Occasional scheduled backup failures.

Posted: Thu Jul 27, 2017 1:28 pm
by yo_marc
Hi all,

I have a couple of Nagios XI servers that experience intermittent / occasional backup failures.

The only thing I see in the scheduledbackups.log during one of these runs is:

07-27-2017 00:30:02 DEBUG: Running scheduled local backup ...
07-27-2017 00:30:02 INFO: Creating a local backup: nagiosxi.1501129802
07-27-2017 00:30:02 DEBUG: Sending create local backup command to CmdSubsystem

I have enabled additional logging in the actual backup_xi.sh script to help debug things. When this issue happens, it seems the backup_xi.sh script never gets called; so I presume there is an issue with the handoff from the scheduler to the CmdSubsystem.

CmdSubsystem logs seem to rotate out frequently, so I have not see anything logged there...

Any ideas?

Thanks!

Nagios XI 5.4.3
Backups scheduled using the XI scheduler for 00:30 each night. (Admin -> System Backups -> Scheduled Backups)
Backups running under the "Local" tab, and writing to an NFS share mounted on the XI server.

Re: Occasional scheduled backup failures.

Posted: Thu Jul 27, 2017 2:04 pm
by lmiltchev
Start a running tail on the cmdsubsys.log

Code: Select all

tail -f /usr/local/nagiosxi/var/cmdsubsys.log
then schedule a new local backup a few minutes in the future (Admin > Scheduled Backups > Local), and watch the log. When the backup process stops, stop the tail (ctrl + c), copy/paste the output on the forum.

Re: Occasional scheduled backup failures.

Posted: Thu Jul 27, 2017 2:16 pm
by yo_marc
Thanks! Will try to capture the issue happening.

Re: Occasional scheduled backup failures.

Posted: Thu Jul 27, 2017 2:59 pm
by lmiltchev
Sure, let us know how it went.
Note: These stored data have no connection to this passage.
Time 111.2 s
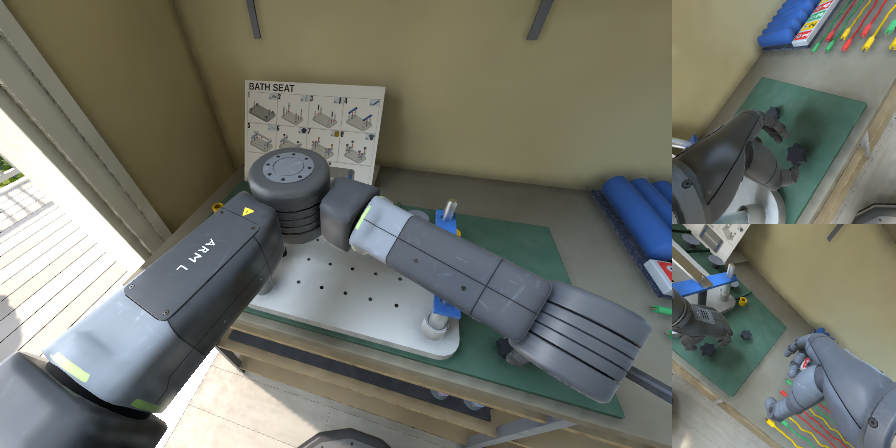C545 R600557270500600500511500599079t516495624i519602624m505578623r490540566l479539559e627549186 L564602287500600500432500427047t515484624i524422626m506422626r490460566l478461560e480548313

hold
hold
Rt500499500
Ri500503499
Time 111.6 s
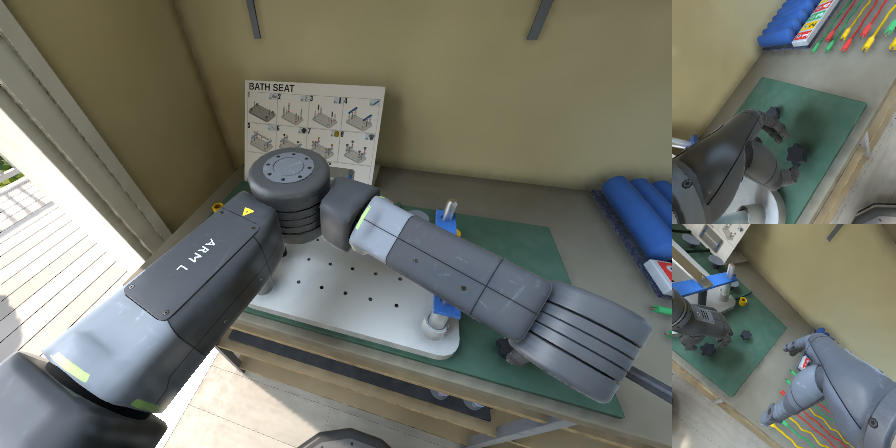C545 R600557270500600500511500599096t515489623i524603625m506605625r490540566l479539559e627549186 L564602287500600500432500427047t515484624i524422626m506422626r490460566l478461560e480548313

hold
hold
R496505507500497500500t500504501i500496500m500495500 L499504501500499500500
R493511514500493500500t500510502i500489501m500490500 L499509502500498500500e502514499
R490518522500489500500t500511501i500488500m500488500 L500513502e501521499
We will keep the thread open.

Re: Occasional scheduled backup failures.

Posted: Thu Jul 27, 2017 3:09 pm
by yo_marc
Was able to reproduce after a couple of tries. A pattern I noticed - could be coincidence - but out of the four backups I ran I'd get a good one, then failure, then good one, then failure. I stopped at that point. Here is one of the failures -- not much to show:

* Backup scheduled for 3:45pm local time.


* Tail of cmdsubsys.log:

[root@my_xi_server var]# date ; tail -f cmdsubsys.log
Thu Jul 27 15:43:05 EDT 2017
....
PROCESSED 0 COMMANDS
tail: cmdsubsys.log: file truncated
............................................................tail: cmdsubsys.log: file truncated
.
PROCESSED 0 COMMANDS
tail: cmdsubsys.log: file truncated
............................................................tail: cmdsubsys.log: file truncated
.
PROCESSED 0 COMMANDS
^C
[root@my_xi_server var]# date
Thu Jul 27 15:47:47 EDT 2017


* Tail of scheduledbackups.log:

07-27-2017 15:45:01 DEBUG: Running scheduled local backup ...
07-27-2017 15:45:01 INFO: Creating a local backup: nagiosxi.1501184701
07-27-2017 15:45:01 DEBUG: Sending create local backup command to CmdSubsystem

Re: Occasional scheduled backup failures.
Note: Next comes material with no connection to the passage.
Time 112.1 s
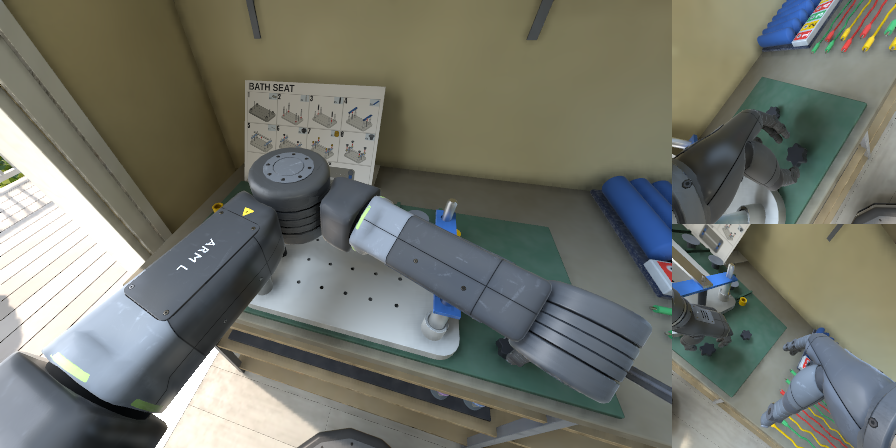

Posted: Thu Jul 27, 2017 4:49 pm
by dwhitfield
There were some fixes to the inits related to this in 5.4.4. Are you able to upgrade? The current is 5.4.7, so I'd suggest that.
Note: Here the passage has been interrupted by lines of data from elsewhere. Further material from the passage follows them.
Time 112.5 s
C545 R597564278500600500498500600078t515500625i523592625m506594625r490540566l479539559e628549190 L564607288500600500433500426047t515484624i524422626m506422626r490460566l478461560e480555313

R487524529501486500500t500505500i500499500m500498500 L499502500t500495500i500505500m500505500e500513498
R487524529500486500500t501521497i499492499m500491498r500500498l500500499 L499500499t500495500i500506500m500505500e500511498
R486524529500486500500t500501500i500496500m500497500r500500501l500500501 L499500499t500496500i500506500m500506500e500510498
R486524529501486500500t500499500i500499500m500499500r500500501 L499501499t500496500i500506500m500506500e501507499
Either after an upgrade (assuming you still have an issue), or if you can't upgrade, can you PM me your Profile? You can download it by going to Admin > System Config > System Profile and click the ***Download Profile*** button towards the top. If for whatever reason you *cannot* download the profile, please put the output of View System Info (5.3.4+, Show Profile if older) in the thread (that will at least get us some info). This will give us access to many of the logs we would otherwise ask for individually. If security is a concern, you can unzip the profile take out what you like, and then zip it up again. We may end up needing something you remove, but we can ask for that specifically.

After you PM the profile, please update this thread. Updating this thread is the only way for it to show back up on our dashboard.

Re: Occasional scheduled backup failures.

Posted: Mon Jul 31, 2017 3:16 pm
by yo_marc
Thanks for the info regarding 5.4.4 -- I didn't realize there were updates that may fix things. I would like to upgrade the instances before proceeding -- it just may take us a bit (ie: weeks) before we can get that done. I am ok to close this out and I can re-address it if there are still issues after upgrading.

Re: Occasional scheduled backup failures.

Posted: Tue Aug 01, 2017 11:30 am
by dwhitfield
We can leave it open for you. Specifically the init updates will be of interest. Please be aware that any hardening may cause the inits to not be upgraded so you may want to copy the nagios inits and then diff them after the upgrade to make sure it actually went through.